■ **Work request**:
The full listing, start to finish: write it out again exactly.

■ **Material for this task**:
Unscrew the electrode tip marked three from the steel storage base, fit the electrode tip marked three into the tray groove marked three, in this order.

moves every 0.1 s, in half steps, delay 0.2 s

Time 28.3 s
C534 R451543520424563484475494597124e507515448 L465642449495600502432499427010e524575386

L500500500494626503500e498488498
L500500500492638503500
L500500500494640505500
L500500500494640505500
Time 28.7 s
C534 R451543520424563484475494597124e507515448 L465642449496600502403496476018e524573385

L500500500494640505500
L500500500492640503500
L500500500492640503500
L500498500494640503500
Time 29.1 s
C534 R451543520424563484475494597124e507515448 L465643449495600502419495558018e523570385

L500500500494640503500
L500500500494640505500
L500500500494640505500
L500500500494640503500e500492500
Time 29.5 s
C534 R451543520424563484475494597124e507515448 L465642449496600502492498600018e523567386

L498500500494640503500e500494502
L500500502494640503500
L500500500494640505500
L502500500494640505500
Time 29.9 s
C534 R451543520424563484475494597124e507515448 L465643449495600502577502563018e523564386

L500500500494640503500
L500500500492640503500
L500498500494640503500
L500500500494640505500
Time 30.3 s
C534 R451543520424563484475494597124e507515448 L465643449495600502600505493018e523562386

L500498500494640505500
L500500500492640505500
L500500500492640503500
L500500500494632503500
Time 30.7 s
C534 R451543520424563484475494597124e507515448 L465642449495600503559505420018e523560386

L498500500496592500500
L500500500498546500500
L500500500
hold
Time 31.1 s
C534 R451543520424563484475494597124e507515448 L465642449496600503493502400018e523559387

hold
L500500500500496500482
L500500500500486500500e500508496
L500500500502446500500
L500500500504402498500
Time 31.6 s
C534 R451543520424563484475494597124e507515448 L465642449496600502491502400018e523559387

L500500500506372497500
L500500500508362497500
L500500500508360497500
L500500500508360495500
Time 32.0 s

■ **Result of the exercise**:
Unscrew the electrode tip marked three from the steel storage base, fit the electrode tip marked three into the tray groove marked three, in this order.

moves every 0.1 s, in half steps, delay 0.2 s

Time 28.3 s
C534 R451543520424563484475494597124e507515448 L465642449495600502432499427010e524575386

L500500500494626503500e498488498
L500500500492638503500
L500500500494640505500
L500500500494640505500
Time 28.7 s
C534 R451543520424563484475494597124e507515448 L465642449496600502403496476018e524573385

L500500500494640505500
L500500500492640503500
L500500500492640503500
L500498500494640503500
Time 29.1 s
C534 R451543520424563484475494597124e507515448 L465643449495600502419495558018e523570385

L500500500494640503500
L500500500494640505500
L500500500494640505500
L500500500494640503500e500492500
Time 29.5 s
C534 R451543520424563484475494597124e507515448 L465642449496600502492498600018e523567386

L498500500494640503500e500494502
L500500502494640503500
L500500500494640505500
L502500500494640505500
Time 29.9 s
C534 R451543520424563484475494597124e507515448 L465643449495600502577502563018e523564386

L500500500494640503500
L500500500492640503500
L500498500494640503500
L500500500494640505500
Time 30.3 s
C534 R451543520424563484475494597124e507515448 L465643449495600502600505493018e523562386

L500498500494640505500
L500500500492640505500
L500500500492640503500
L500500500494632503500
Time 30.7 s
C534 R451543520424563484475494597124e507515448 L465642449495600503559505420018e523560386

L498500500496592500500
L500500500498546500500
L500500500
hold
Time 31.1 s
C534 R451543520424563484475494597124e507515448 L465642449496600503493502400018e523559387

hold
L500500500500496500482
L500500500500486500500e500508496
L500500500502446500500
L500500500504402498500
Time 31.6 s
C534 R451543520424563484475494597124e507515448 L465642449496600502491502400018e523559387

L500500500506372497500
L500500500508362497500
L500500500508360497500
L500500500508360495500
Time 32.0 s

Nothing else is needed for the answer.